In a troubling development, cybercriminals with ties to underground networks in China are leveraging Near Field Communication (NFC) technology to carry out widespread fraudulent activities at ATMs and Point-of-Sale (POS) terminals. Reports from various financial institutions, including banks, FinTech companies, and credit unions, have indicated a surge in NFC-related fraud in the first quarter of 2025, resulting in financial losses exceeding millions of dollars for a prominent Fortune 100 financial entity in the United States.
These criminals have demonstrated a high level of adaptability by creating sophisticated tools to exploit NFC systems for unauthorized transactions across multiple countries such as the U.S., UK, EU, Australia, Canada, Japan, and the UAE. The global reach of these cyber operations, often supported by organized crime groups with potential state backing in China, presents significant challenges for detection and mitigation due to geopolitical and technical complexities.
The mechanics of NFC fraud involve the manipulation of Host Card Emulation (HCE), an Android technology that enables devices to imitate NFC smart cards to interact with payment terminals using Application Protocol Data Unit (APDU) commands. Tools like “Z-NFC” and “Track2NFC,” available on the Dark Web and through Telegram channels, enable cybercriminals to replicate card data or transmit stolen payment details from victims’ mobile wallets like Google Pay or Apple Pay to conduct fraudulent transactions at ATMs and POS terminals. Tactics such as “Ghost Tap” allow fraudsters to make transactions without alerting merchant payment processors, while apps like “HCE Bridge” simulate contactless payment options for malicious purposes.

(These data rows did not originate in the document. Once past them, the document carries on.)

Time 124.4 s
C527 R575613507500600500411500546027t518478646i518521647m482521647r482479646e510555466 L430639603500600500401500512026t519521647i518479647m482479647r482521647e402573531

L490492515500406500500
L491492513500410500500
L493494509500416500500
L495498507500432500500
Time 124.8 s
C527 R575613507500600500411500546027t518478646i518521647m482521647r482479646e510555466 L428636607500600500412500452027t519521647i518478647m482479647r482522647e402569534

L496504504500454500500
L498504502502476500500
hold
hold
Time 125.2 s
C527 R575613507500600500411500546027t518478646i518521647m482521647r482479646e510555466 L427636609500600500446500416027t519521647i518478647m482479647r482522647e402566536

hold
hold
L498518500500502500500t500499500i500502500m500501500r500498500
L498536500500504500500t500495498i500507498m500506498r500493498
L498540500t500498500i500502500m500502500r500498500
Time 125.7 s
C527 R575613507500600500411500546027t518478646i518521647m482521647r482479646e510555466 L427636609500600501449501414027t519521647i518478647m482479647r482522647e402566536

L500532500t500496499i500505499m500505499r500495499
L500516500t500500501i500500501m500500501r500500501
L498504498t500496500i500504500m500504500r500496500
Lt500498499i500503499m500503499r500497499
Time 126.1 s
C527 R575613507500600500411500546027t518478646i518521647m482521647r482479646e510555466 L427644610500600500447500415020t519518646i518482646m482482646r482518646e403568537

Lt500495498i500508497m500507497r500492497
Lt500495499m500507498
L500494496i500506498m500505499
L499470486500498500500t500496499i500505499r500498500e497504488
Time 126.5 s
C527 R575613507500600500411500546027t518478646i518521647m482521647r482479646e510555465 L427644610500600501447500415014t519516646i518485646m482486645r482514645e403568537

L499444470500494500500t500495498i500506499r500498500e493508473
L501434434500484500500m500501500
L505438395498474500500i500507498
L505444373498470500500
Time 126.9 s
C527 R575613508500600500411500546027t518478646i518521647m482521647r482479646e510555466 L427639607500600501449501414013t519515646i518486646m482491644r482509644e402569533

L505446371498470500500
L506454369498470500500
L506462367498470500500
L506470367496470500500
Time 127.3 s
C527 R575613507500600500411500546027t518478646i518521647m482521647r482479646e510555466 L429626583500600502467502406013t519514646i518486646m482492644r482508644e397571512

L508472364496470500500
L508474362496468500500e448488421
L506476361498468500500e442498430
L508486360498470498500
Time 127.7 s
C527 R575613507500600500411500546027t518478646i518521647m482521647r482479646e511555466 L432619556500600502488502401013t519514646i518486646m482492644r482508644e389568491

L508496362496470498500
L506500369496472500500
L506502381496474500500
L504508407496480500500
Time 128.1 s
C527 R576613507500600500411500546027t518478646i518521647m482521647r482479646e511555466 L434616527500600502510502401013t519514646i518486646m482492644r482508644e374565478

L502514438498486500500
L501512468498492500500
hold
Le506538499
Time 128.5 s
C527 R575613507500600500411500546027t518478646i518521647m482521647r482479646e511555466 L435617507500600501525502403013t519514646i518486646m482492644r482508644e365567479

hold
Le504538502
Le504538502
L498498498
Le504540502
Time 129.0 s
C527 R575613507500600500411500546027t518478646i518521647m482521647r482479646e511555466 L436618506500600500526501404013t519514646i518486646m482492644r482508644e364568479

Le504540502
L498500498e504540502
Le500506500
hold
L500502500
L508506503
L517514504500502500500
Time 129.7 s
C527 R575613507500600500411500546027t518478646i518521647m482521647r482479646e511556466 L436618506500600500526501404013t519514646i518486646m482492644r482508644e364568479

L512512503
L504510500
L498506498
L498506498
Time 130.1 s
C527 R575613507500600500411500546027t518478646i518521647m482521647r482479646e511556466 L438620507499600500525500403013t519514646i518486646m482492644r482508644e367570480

Investigations by Resecurity into the Z-NFC tool have revealed a heavily encrypted Android APK that employs native libraries and runtime decryption to evade traditional analysis methods, highlighting the sophistication of these attacks. Furthermore, cybercriminals utilize fleets of mobile devices to automate fraudulent activities on a large scale, targeting major financial institutions and even exploiting loyalty points programs for unauthorized redemptions.
In addition to these tactics, cybercriminals exploit NFC-enabled POS terminals through illegitimate registrations and money mules to facilitate money laundering operations across different countries. By utilizing stolen Track 2 data from ATM skimmers, these criminals are able to conduct transactions at compromised terminals, often circumventing Cardholder Verification Methods (CVM) for low-value contactless payments. The widespread adoption of NFC technology and the secure nature of encrypted communication and e-SIM contracts make it challenging to trace and intercept these illicit operations.
Given the increasing reliance on NFC technology for contactless payments and identity verification worldwide, the necessity for robust security measures, advanced fraud detection systems, and international collaboration is more critical than ever to combat the escalating cyber threat.
In conclusion, the utilization of NFC technology by cybercriminals to orchestrate large-scale fraud presents a complex challenge for the financial industry and law enforcement agencies around the world. As these criminals continue to innovate and adapt their methods, a coordinated and proactive approach is required to safeguard the integrity of financial systems and protect consumers from fraudulent activities.